Sergei Loznitsa was born in 1964, grew up in Kyiv and graduated from the film school in Moscow. With the documentary short film Today we are building a house he won the Golden Dove at the Dokfest Leipzig in 1996

In addition to many other topics, you also deal with the motif of the pawn sacrifice, which is very pronounced in your film “In the Fog”. Do you see the danger that Ukraine is now being pawned, given the lack of determination on the part of many international institutions, public figures and governments?

Not at all. But on the contrary. Day by day we see international support for the Ukrainian cause growing stronger, more coherent and more universal. We see tremendous global support and solidarity manifesting in many ways – from military assistance to humanitarian efforts. We see reports of British and Japanese volunteers joining the Ukrainian Territorial Army to fight against Russian invaders, we see Polish volunteers heading to the border to help refugees. Politically, too, support for Ukraine has reached unprecedented levels. Ukraine has officially submitted an application to join the EU, which is now being processed in a fast-track procedure. Ukrainian President Volodymyr Zelenskyy, the rising star of world politics, is in daily contact with the leaders of the free world. It seems the world is finally waking up. It is now clear that Ukrainians are fighting not only for their own freedom and independence, but for all of Europe – to defend Europe from the barbaric, criminal regime that poses a global threat.

You have just canceled your membership in the European Film Academy. Why?

I found EFA’s first statement very shameful – it was too ambiguous, too weak. They have since reconsidered their position and issued another statement condemning the war and Russian aggression.

As a rational person, you are a film director but also a mathematician, what can you imagine as a solution to the current situation?

The surrender of Russia, the return of all occupied territories – including Crimea and the Donbass region, followed by the trial of the war criminals at the International Court of Justice in The Hague. The next step is the de-Sovietization of Russia.

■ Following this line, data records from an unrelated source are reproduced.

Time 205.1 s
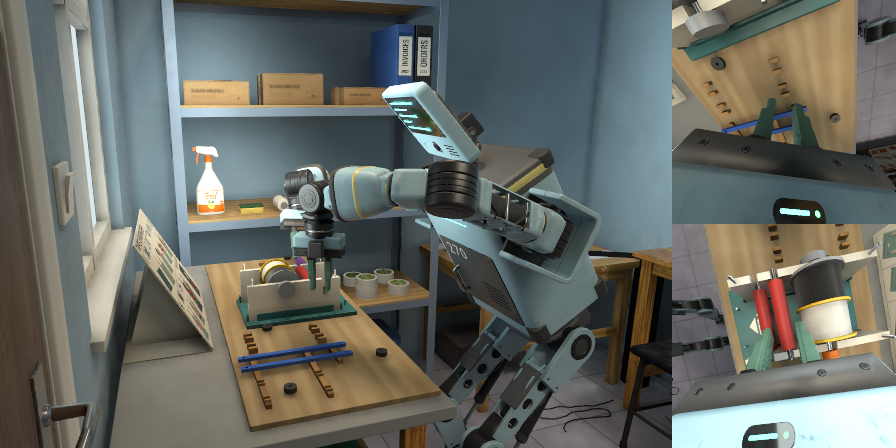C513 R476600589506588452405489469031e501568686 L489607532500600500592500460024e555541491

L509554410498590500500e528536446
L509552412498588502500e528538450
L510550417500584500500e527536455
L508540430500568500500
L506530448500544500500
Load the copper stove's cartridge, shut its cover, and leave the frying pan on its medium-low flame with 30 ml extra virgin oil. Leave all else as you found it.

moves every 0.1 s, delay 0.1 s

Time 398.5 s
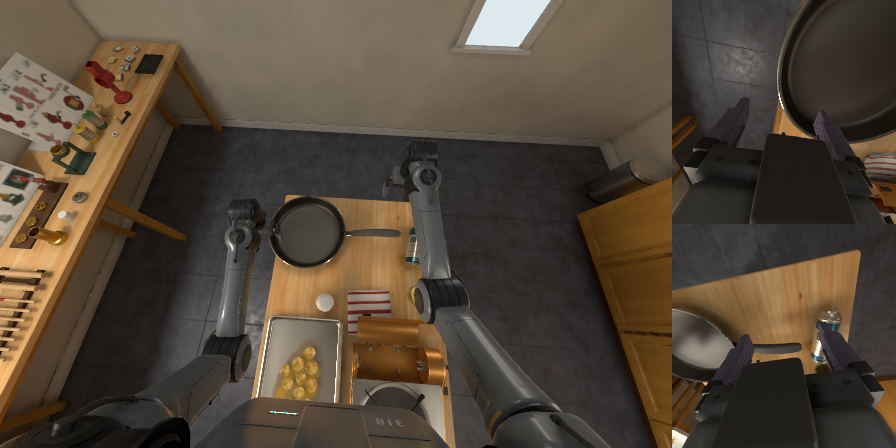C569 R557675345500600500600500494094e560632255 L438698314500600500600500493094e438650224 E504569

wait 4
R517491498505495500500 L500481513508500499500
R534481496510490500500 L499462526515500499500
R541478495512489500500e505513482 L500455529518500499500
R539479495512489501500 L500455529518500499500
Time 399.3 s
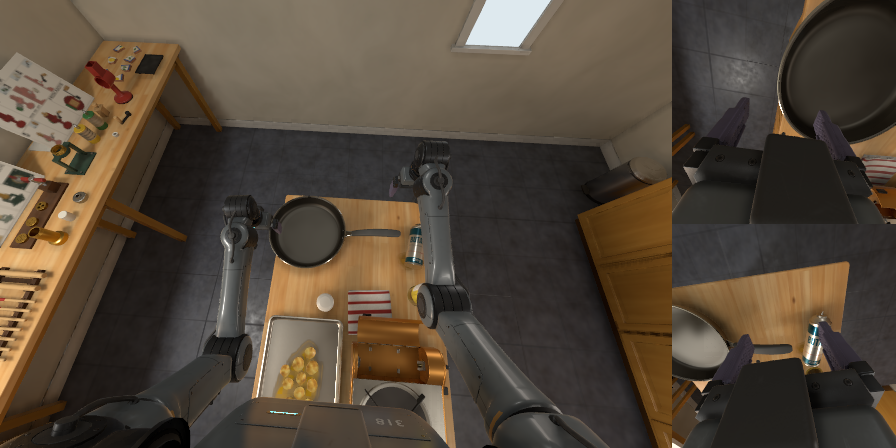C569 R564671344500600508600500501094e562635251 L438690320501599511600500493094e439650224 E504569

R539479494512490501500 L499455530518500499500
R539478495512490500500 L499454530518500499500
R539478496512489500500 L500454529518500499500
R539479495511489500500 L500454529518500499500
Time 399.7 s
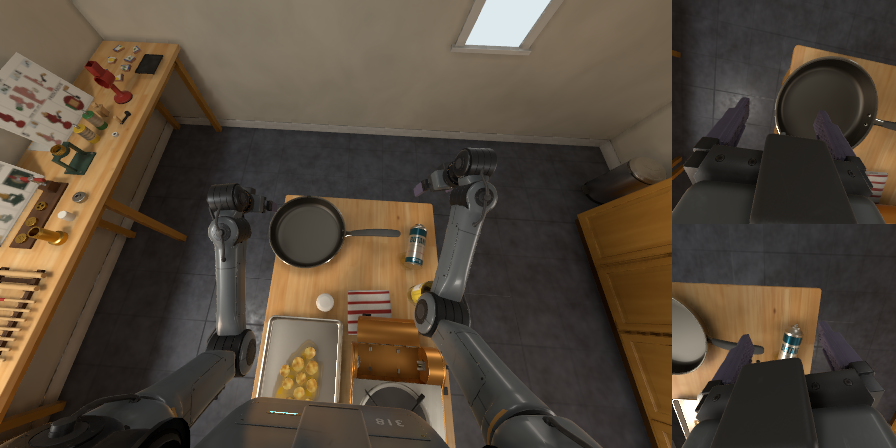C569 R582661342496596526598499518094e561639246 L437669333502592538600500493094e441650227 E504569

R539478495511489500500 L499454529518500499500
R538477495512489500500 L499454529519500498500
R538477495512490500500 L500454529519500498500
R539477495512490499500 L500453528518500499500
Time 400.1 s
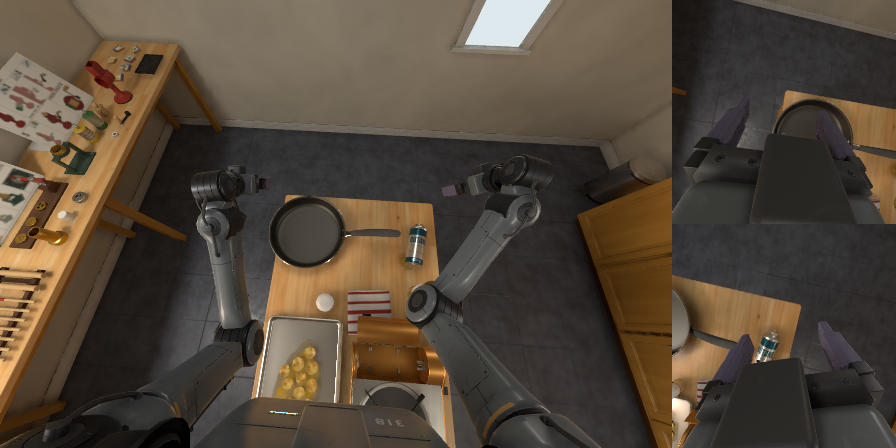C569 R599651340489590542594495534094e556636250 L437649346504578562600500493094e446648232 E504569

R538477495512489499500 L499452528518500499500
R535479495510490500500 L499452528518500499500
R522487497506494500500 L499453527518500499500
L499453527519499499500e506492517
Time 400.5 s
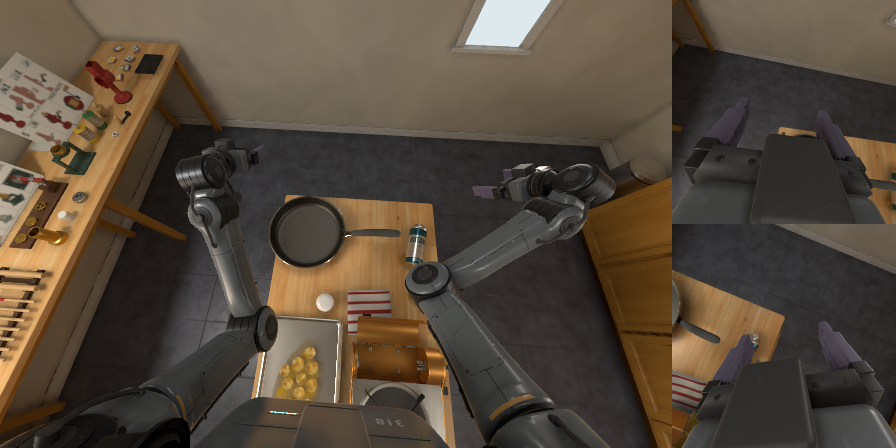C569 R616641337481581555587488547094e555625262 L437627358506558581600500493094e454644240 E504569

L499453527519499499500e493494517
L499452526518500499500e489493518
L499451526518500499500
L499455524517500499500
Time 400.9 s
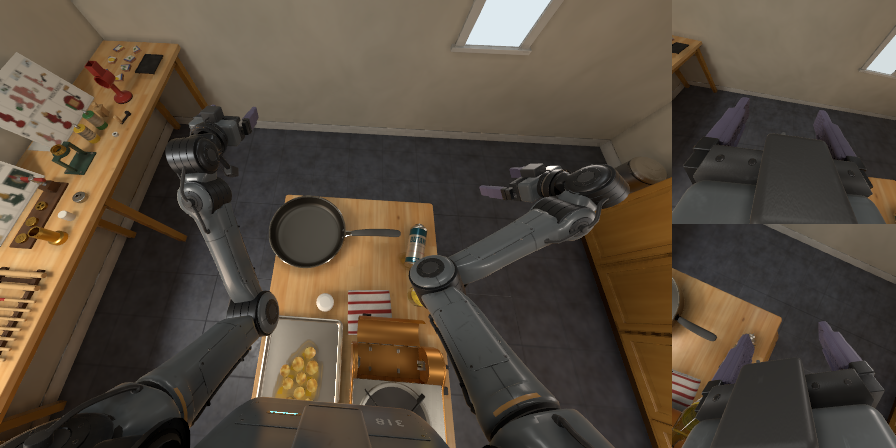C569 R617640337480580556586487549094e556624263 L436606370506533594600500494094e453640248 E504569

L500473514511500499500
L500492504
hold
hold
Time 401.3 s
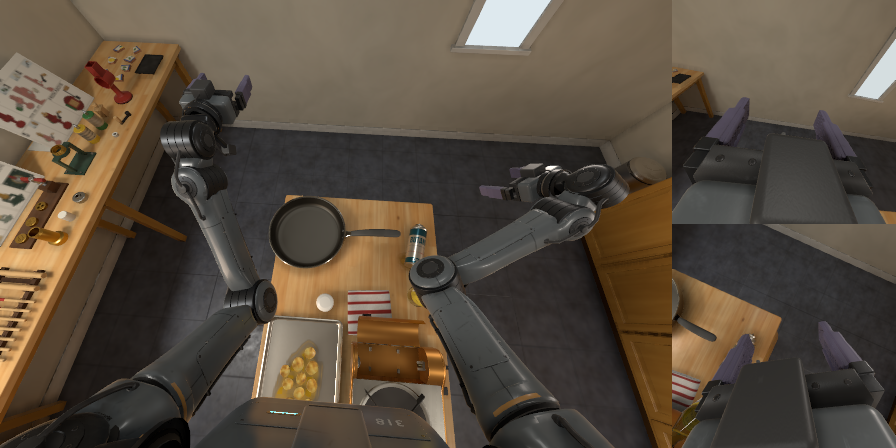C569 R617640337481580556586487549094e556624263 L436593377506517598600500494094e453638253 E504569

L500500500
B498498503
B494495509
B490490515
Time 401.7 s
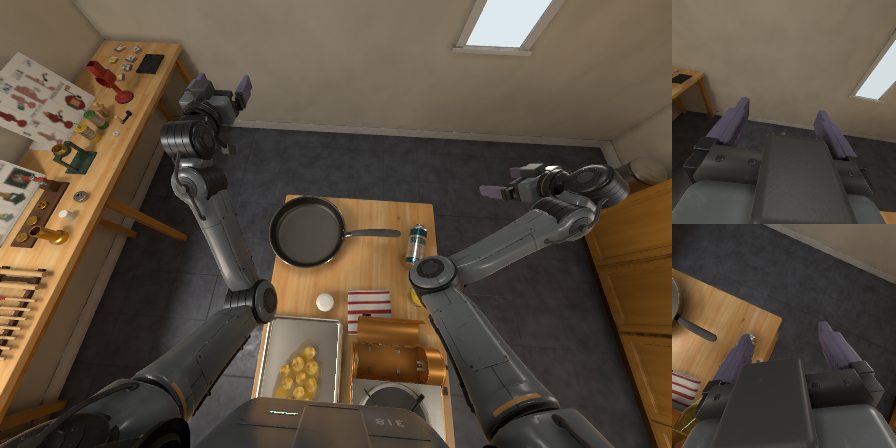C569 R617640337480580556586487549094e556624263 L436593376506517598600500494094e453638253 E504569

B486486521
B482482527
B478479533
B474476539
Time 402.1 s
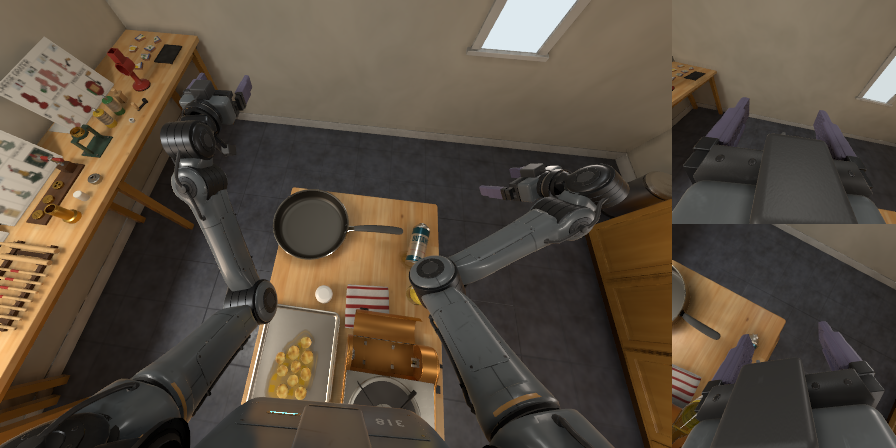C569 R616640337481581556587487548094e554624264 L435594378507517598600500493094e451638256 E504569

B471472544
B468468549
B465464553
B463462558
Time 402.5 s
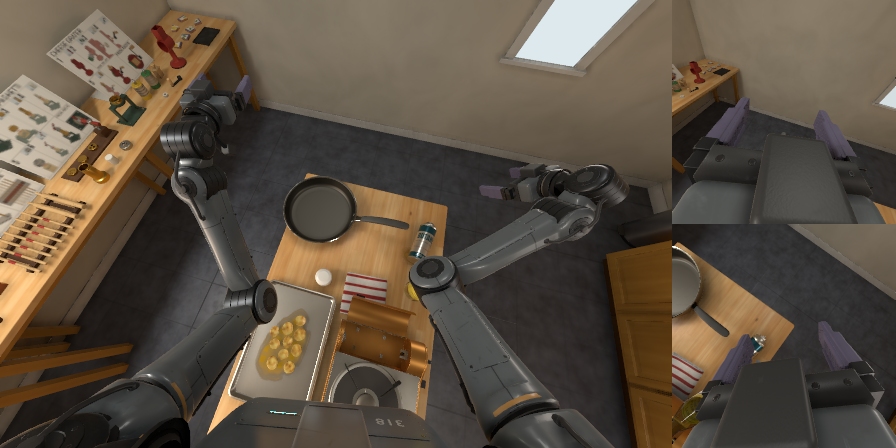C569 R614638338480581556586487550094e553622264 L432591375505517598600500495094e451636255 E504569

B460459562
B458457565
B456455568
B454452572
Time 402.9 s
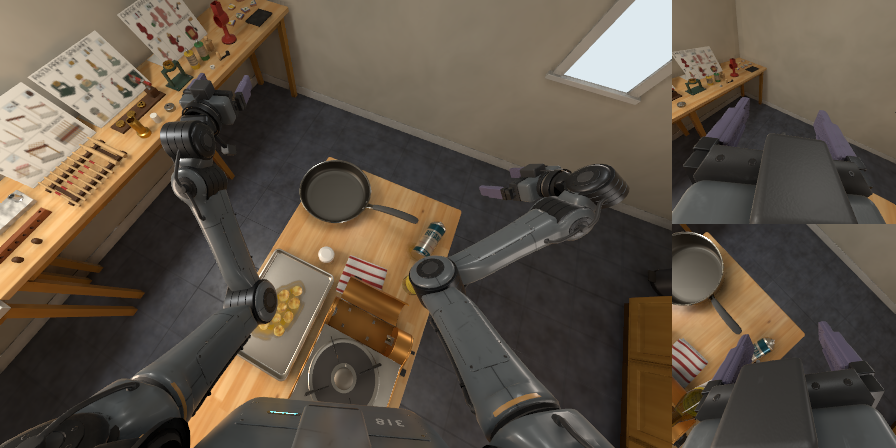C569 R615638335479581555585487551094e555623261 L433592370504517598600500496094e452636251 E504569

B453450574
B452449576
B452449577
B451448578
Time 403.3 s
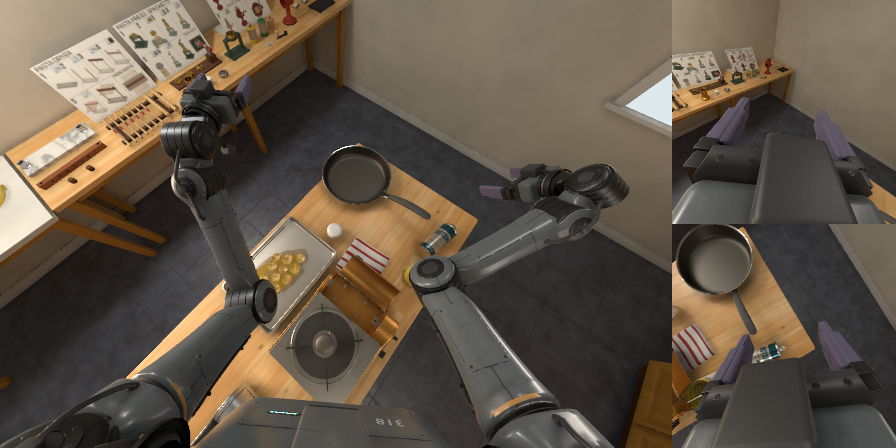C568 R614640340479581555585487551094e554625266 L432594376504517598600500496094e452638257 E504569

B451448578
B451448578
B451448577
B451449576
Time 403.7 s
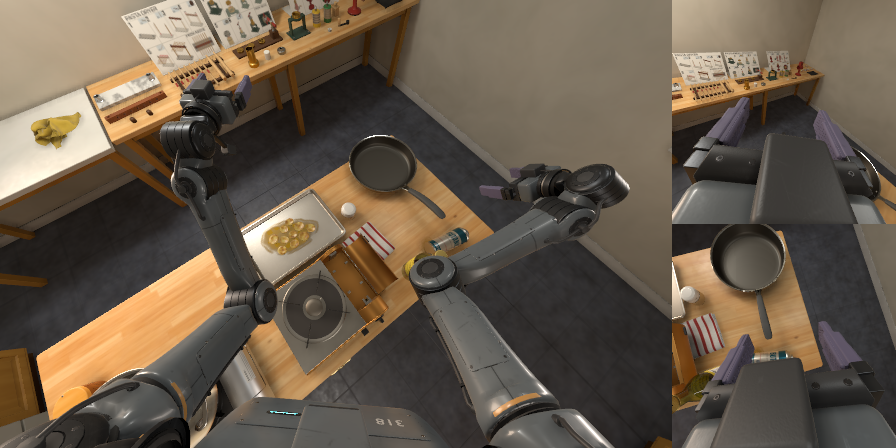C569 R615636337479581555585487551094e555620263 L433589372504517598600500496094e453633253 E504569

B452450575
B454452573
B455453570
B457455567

A similar process was to take place as in Germany after the end of World War II, when society was denazified. One has to be clear that the Soviet ideology and system are alive and that Putin and his regime are direct descendants of Stalin. For years, the West has ignored the crimes of “new Russia,” preferring to do business with her. Now is the time to face evil and defeat it.

You are about to finish your documentary The Natural History of Destruction. What topics are you currently working on?

I just got a movie called Kiev trial based on archival footage of the trial of Nazi criminals that took place in Kyiv in 1946. Now I’m working on The Natural History of Destruction, another archive film inspired by WG Sebald’s essay. The film is about the Allied bombing of German cities during World War II. It is about the use of the civilian population as a “weapons of war”. A topic that is still very relevant today. In April of this year I wanted to start preparing for the shooting of the feature film Chapter Yar begin. Half of the shooting was to take place in Kharkiv and the other half in Lviv.

Salzgeber donates all income generated from streaming via vimeo to the “Queere Nothilfe Ukraine” fundraising campaign of the Action Alliance Against Homophobia eV.